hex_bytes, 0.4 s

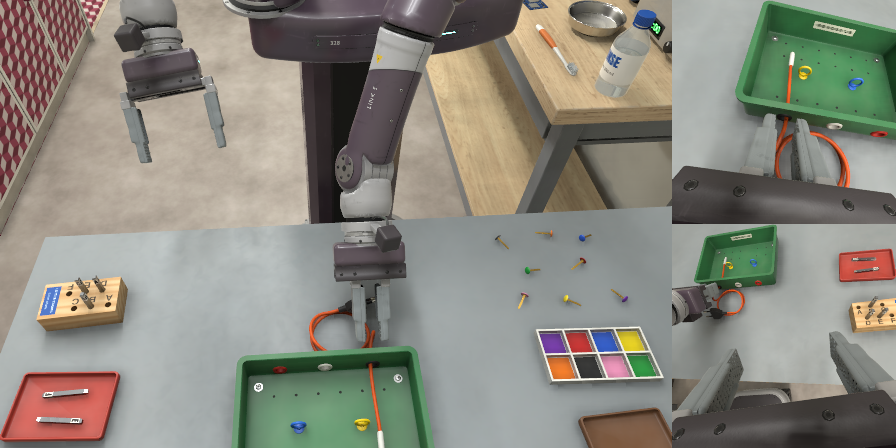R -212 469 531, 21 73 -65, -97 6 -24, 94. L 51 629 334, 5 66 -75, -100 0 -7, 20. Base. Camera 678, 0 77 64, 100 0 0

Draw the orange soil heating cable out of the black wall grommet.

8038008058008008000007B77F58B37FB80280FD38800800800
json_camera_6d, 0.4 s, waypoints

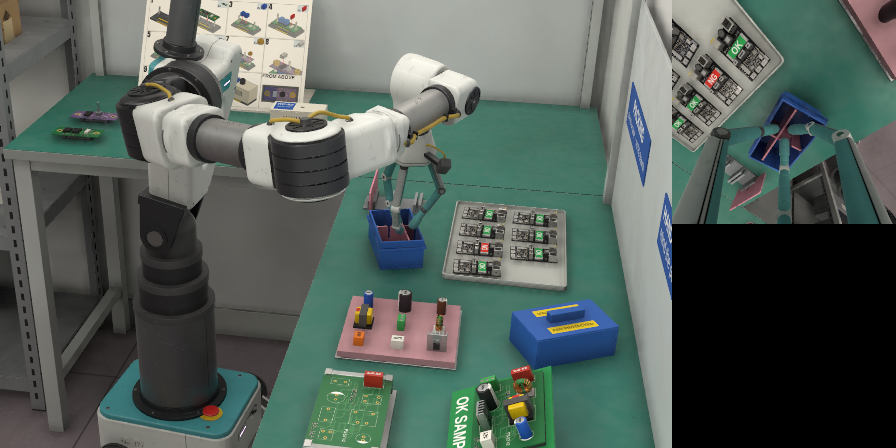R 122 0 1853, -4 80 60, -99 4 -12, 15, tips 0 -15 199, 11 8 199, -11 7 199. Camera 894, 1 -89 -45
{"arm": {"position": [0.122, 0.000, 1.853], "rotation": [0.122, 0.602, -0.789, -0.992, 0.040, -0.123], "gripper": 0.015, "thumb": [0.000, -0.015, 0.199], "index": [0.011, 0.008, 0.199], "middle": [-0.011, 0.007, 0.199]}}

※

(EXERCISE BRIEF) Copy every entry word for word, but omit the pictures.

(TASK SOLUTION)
hex_bytes, 0.4 s

R -212 469 531, 21 73 -65, -97 6 -24, 94. L 51 629 334, 5 66 -75, -100 0 -7, 20. Base. Camera 678, 0 77 64, 100 0 0

Draw the orange soil heating cable out of the black wall grommet.

8038008058008008000007B77F58B37FB80280FD38800800800
json_camera_6d, 0.4 s, waypoints

R 122 0 1853, -4 80 60, -99 4 -12, 15, tips 0 -15 199, 11 8 199, -11 7 199. Camera 894, 1 -89 -45
{"arm": {"position": [0.122, 0.000, 1.853], "rotation": [0.122, 0.602, -0.789, -0.992, 0.040, -0.123], "gripper": 0.015, "thumb": [0.000, -0.015, 0.199], "index": [0.011, 0.008, 0.199], "middle": [-0.011, 0.007, 0.199]}}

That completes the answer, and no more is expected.